Despite widely available vaccines, the flu virus causes thousands of deaths and tens of billions of dollars of costs to society in the United States each year. Because the virus has so many strains and mutates extremely rapidly to resist vaccines and antivirals, finding effective and durable treatments is not easy. Researchers from NC State are trying a new approach — using the virus against itself to slow and ultimately destroy it.

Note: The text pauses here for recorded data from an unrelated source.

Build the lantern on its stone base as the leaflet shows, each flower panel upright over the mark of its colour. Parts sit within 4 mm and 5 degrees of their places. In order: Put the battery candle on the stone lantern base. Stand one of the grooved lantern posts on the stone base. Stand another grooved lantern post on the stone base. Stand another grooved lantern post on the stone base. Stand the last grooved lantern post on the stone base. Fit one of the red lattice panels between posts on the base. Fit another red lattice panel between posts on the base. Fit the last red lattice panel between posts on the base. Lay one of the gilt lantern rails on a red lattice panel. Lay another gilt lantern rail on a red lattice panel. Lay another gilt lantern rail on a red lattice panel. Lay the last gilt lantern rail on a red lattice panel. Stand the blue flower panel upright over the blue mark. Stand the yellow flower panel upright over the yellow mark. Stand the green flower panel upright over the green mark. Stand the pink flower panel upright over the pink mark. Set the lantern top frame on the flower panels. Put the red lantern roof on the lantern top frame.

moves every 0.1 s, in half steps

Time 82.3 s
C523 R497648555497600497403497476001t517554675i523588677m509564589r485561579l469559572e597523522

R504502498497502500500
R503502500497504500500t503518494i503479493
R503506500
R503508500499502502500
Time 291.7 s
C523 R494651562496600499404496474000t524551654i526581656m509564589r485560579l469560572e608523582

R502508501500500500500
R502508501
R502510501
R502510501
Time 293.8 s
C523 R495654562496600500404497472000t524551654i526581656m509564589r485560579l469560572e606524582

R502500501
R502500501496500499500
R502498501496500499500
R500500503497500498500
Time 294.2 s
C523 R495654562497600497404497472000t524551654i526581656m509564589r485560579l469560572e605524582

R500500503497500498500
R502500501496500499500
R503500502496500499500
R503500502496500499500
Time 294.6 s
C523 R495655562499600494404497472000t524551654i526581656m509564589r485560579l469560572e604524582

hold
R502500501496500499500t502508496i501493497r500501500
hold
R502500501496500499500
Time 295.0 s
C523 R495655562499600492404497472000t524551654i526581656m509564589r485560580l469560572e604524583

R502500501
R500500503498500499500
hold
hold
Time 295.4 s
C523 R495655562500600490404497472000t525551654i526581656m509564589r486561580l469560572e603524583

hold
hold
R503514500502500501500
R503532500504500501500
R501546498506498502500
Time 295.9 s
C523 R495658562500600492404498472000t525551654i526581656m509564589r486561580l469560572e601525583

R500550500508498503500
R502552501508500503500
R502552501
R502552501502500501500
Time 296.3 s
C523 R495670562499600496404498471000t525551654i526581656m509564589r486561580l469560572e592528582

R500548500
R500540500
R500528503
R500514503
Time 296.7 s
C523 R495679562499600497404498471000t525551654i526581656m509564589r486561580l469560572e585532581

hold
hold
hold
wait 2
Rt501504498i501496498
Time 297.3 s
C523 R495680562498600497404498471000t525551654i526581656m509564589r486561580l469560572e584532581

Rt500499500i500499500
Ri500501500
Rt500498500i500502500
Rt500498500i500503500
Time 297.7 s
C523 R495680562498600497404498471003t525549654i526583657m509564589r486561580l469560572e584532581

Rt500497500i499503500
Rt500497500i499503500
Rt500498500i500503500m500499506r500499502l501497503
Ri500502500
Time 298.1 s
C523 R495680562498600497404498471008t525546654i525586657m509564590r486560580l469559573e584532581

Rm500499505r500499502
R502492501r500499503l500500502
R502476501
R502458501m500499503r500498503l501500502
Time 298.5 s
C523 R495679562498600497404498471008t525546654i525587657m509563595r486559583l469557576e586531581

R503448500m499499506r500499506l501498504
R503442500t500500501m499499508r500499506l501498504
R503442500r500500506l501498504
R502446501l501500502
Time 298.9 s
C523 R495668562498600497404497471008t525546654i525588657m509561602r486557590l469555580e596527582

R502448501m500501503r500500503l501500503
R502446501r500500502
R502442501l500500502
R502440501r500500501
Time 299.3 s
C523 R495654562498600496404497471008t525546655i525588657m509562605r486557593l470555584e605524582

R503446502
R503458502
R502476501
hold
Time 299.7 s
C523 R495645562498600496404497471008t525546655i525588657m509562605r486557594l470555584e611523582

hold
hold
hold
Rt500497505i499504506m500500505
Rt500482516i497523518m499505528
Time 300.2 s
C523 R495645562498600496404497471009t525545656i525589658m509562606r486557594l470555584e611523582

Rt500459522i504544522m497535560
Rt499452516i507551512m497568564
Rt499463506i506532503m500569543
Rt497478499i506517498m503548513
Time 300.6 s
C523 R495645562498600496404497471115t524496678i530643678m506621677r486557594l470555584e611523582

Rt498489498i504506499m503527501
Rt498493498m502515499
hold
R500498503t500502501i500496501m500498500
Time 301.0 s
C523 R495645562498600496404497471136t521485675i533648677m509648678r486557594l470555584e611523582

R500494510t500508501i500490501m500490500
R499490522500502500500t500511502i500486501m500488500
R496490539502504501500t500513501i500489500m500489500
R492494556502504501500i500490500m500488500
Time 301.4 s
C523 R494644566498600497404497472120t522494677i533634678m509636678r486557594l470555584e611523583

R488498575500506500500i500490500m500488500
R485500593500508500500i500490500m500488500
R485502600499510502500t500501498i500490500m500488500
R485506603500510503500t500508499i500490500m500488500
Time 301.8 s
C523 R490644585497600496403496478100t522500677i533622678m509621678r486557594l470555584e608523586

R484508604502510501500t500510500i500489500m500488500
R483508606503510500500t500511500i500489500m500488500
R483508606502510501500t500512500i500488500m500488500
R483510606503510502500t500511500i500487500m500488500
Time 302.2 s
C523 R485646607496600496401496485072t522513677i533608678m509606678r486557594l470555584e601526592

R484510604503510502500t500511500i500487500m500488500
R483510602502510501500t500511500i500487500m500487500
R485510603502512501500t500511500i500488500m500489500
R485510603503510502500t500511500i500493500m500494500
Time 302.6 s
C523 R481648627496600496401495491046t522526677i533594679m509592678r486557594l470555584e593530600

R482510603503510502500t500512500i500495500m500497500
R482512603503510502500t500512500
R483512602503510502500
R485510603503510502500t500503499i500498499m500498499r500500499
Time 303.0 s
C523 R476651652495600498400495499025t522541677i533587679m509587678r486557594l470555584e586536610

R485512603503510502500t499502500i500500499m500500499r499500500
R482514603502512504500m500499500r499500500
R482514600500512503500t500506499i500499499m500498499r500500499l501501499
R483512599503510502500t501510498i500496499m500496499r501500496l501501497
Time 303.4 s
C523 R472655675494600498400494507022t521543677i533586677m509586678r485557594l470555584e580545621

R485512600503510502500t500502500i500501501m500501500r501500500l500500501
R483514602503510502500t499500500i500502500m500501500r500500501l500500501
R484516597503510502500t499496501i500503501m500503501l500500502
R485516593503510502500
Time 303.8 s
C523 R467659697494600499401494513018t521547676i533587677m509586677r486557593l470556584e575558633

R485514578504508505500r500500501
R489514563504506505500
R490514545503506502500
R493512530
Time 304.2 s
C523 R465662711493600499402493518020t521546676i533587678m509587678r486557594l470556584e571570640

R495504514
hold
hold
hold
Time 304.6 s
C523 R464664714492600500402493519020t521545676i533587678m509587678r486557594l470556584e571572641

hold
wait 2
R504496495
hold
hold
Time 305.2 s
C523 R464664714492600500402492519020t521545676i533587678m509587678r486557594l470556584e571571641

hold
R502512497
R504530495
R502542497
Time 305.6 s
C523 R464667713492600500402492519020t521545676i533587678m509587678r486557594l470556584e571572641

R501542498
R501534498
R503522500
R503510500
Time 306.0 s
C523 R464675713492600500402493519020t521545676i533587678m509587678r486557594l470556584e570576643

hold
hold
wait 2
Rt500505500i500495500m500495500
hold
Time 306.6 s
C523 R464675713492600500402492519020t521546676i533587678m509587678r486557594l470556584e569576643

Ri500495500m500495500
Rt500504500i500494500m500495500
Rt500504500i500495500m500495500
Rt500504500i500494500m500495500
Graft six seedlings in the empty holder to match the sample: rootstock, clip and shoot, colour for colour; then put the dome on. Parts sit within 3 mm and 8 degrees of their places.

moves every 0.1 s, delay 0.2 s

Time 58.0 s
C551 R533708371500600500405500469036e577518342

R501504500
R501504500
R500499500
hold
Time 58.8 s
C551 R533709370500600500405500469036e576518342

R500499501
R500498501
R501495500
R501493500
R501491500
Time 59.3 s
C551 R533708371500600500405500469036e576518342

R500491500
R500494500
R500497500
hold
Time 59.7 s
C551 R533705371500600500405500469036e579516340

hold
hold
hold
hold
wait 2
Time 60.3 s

Ruian Ke, assistant professor of mathematics and a member of NC State’s Precision Medicine faculty cluster, is leading this project to create and test therapeutic interfering particles (TIPs). These engineered defective viruses piggyback on the functional viruses to waste resources that viruses need to assemble and replicate and have the potential to reduce viral burden, disease symptoms and disease transmission. And because they evolve and transmit as the viruses evolve and transmit, TIPs could be evolution-proof and effective against viral escape and resistance.
The project is being funded by a $5 million grant from the Defense Advanced Research Projects Agency (DARPA) that funds “high-risk, high-reward” projects. The interdisciplinary research team also includes researchers from the University of Illinois at Urbana-Champaign (Christopher Brooke), Duke University (Katia Koelle), Rutgers University (Laura Fabris) and Montana State University (Connie Chang).
An important component of the work will be mathematical modeling of the virus’ behavior and of the TIPs’ potential interactions and effects on the influenza virus and the immune system. This research will help shed light on how effective they can be in counteracting the severity and spread of the disease. The team’s ultimate goal is to develop a low-cost and resistance-proof treatment to eliminate threats of influenza viruses.
“This work is truly interdisciplinary,” Ke said. “If successful, it can potentially have a great global impact on antiviral development not only for flu, but also for other emerging viruses such as Zika, Ebola and HIV. I am excited to work with this strong team of biologists, engineers and materials scientists to find answers and hopefully save lives.”